New drug target in humans activates brown fat to burn excess energy


Scientists have previously shown how to activate energy-burning brown fat in mice, which helps shed weight and improves health. Results have been hard to replicate in humans, but a new study has found that we might be targeting the wrong receptor in our bodies.

The form of fat that we’re all so frustratingly familiar with is white fat. This is the stuff that builds up around our bellies and thighs, as our bodies try to store excess energy for later. But it’s not the only type we have – there’s also brown fat, which burns stored energy to produce body heat, in a process called thermogenesis.

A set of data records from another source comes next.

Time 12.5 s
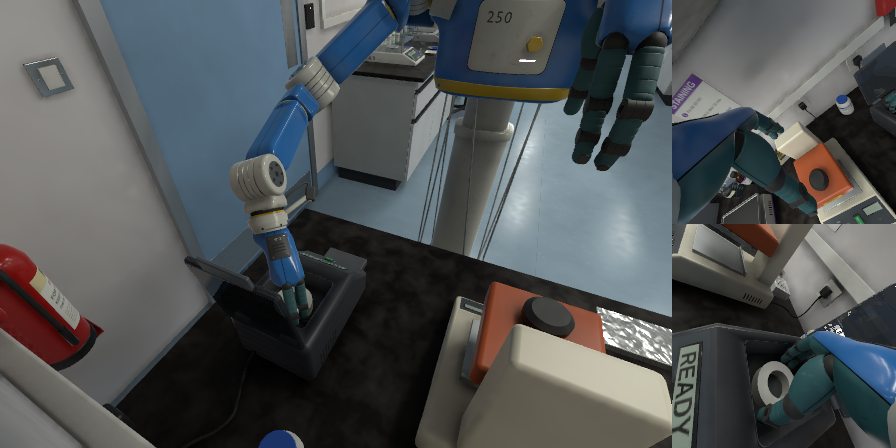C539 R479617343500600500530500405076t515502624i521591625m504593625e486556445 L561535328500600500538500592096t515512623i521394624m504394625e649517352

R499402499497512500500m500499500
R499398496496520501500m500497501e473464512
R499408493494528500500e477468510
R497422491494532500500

Scientists have been trying to find ways to convert white fat to brown, and activate it to burn energy. Such an advance could not only help us shed some pounds, but also treat obesity and related health problems like type 2 diabetes. While there’s been some success in mouse studies, human trials have largely failed to get results.

But now, researchers at the Universities of Sherbrooke and Copenhagen have found why that might be the case. In mouse studies, scientists have successfully targeted beta3-adrenergic receptors (b3-AR), but these don’t seem to work well in humans. Instead, the new study found that a similar receptor called b2-AR helps stimulate thermogenesis.

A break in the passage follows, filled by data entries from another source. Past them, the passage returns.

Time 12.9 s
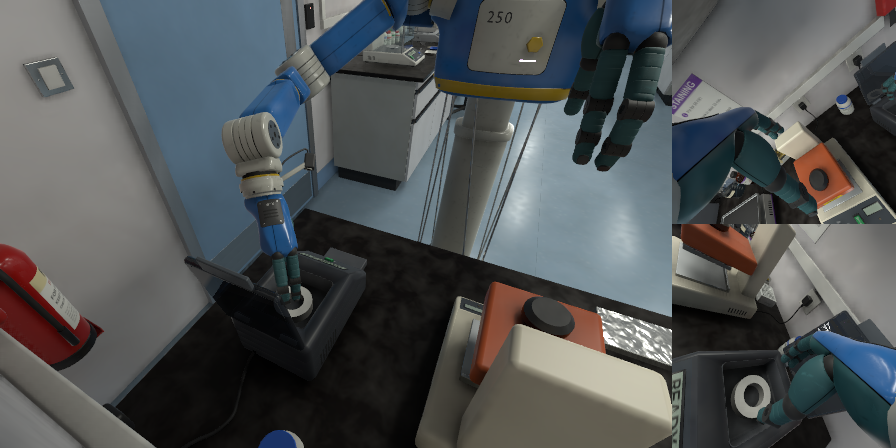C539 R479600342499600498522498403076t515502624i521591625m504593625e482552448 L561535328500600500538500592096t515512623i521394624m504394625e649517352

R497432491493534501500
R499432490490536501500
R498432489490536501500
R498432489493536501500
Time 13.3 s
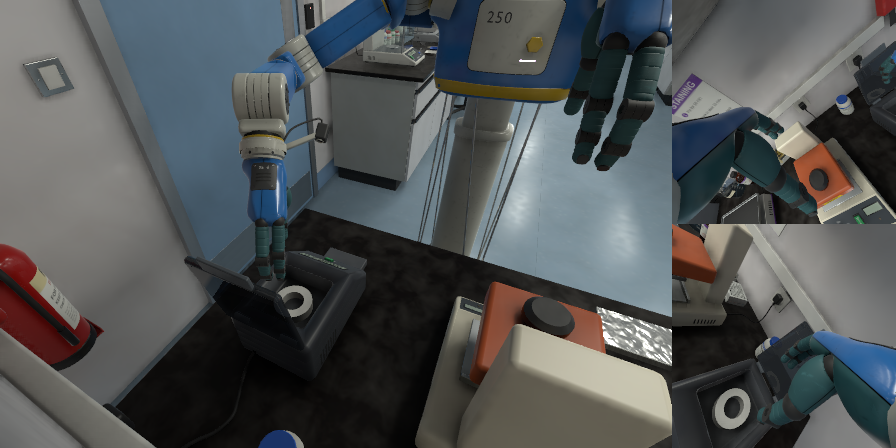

A diagram showing the different receptors in mice and humans that could activate brown adipose tissue (BAT)

A diagram showing the different receptors in mice and humans that could activate brown adipose tissue (BAT). University of Copenhagen

“We show that perhaps we were aiming for the wrong target all along,” says Denis Blondin, an author of the study. “In contrast to rodents, human (brown fat) is activated through the stimulation of the beta2-adrenergic receptor, the same receptor responsible for the release of fat from our white adipose tissue.”

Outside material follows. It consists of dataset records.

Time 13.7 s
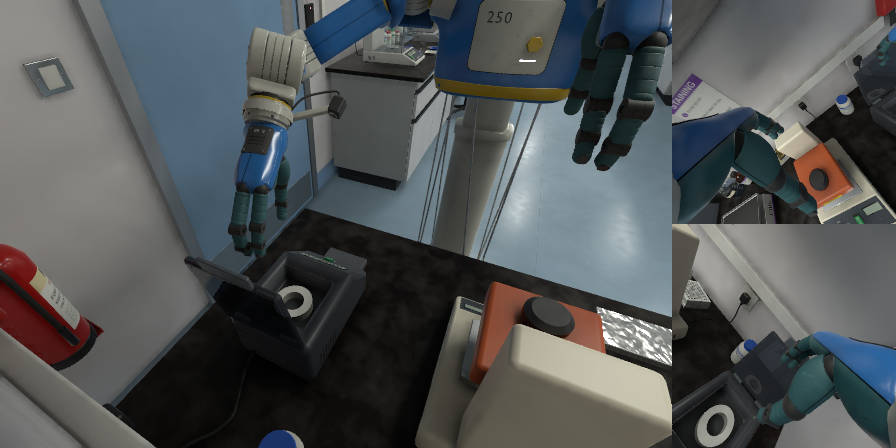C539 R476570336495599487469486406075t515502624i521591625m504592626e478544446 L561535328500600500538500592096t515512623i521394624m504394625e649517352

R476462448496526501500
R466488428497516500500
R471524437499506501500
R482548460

With this new target identified, the researchers say that a further phase of study will begin in the coming months to find drugs that can activate this receptor to help burn off brown fat.

“Activation of brown fat burns calories, improves insulin sensitivity and even affects appetite regulation,” says Camilla Schéele, an author of the study. “Our data reveals a previously unknown key to unlocking these functions in humans, which would potentially be of great gain for people living with obesity or type 2 diabetes.”

The research was published in the journal Cell Metabolism.